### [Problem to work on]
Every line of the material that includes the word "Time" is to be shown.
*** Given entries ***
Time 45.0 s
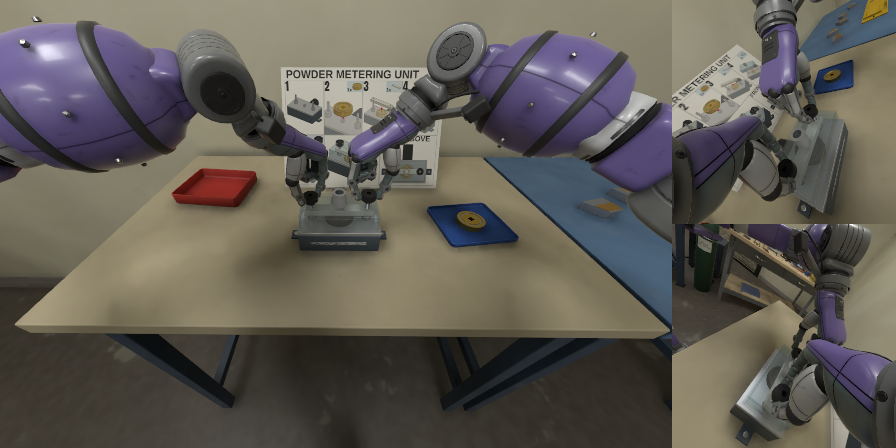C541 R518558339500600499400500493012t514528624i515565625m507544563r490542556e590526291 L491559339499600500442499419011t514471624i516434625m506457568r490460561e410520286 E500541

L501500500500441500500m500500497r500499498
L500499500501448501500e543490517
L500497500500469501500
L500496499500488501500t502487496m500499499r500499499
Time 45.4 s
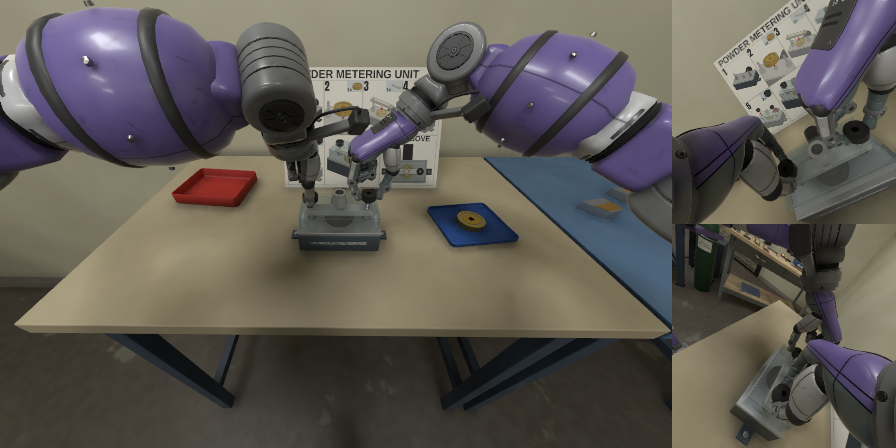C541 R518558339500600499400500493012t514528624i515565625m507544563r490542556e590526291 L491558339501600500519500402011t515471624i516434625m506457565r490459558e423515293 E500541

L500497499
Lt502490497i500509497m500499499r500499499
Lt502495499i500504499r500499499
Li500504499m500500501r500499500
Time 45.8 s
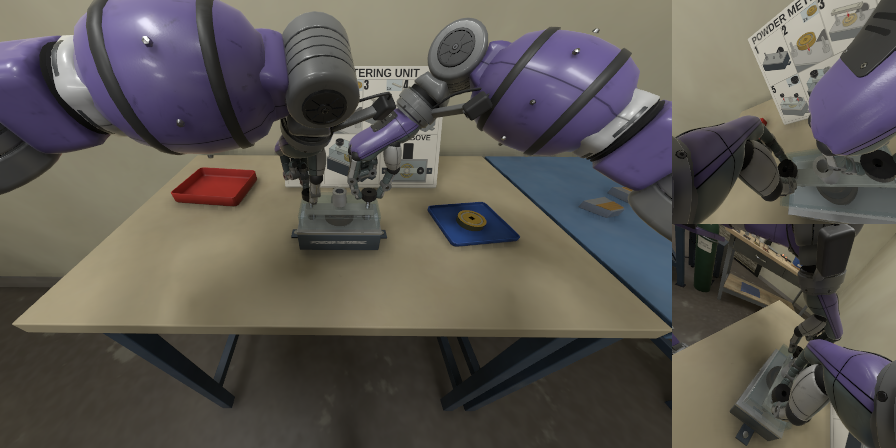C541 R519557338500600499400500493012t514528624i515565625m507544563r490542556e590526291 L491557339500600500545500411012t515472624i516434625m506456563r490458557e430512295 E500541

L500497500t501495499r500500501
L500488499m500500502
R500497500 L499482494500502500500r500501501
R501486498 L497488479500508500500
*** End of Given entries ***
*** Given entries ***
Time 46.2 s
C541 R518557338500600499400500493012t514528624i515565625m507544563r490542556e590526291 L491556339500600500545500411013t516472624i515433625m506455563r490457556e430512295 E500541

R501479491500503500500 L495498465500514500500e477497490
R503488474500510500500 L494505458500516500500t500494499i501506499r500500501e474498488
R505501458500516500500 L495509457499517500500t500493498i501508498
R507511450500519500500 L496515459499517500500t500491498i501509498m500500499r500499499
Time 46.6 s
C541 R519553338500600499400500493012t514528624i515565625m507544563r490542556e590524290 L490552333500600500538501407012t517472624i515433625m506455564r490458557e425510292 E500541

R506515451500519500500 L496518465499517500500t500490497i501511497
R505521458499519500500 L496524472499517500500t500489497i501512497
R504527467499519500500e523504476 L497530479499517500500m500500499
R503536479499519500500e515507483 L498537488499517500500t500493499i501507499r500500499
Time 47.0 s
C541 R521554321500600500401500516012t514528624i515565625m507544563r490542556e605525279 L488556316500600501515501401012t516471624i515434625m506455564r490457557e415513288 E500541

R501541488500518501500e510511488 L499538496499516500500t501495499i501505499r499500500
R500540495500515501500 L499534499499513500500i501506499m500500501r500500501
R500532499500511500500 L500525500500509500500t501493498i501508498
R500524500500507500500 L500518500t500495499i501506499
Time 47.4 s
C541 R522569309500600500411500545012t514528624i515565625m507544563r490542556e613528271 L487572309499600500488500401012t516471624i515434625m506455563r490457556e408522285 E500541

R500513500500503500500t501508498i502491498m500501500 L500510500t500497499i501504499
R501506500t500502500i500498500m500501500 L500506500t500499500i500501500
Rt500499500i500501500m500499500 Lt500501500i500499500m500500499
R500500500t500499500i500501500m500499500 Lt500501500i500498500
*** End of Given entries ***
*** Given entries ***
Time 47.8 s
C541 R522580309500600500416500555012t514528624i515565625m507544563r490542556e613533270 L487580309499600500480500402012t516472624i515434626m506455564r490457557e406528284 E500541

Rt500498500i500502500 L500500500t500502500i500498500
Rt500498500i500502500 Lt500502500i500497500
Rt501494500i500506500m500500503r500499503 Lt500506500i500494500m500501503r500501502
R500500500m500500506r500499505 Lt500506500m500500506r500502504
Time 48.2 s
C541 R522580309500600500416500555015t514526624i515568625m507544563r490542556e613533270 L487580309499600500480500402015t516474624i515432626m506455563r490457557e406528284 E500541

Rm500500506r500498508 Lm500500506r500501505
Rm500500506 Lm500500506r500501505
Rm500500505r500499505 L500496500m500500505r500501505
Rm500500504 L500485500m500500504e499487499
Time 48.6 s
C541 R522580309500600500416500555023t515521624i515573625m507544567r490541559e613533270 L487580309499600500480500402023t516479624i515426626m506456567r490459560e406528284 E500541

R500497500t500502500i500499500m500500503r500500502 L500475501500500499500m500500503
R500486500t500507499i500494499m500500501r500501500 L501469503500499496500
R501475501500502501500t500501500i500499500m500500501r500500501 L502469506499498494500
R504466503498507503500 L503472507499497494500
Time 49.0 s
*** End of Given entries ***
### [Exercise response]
Time 45.0 s
Time 45.4 s
Time 45.8 s
Time 46.2 s
Time 46.6 s
Time 47.0 s
Time 47.4 s
Time 47.8 s
Time 48.2 s
Time 48.6 s
Time 49.0 s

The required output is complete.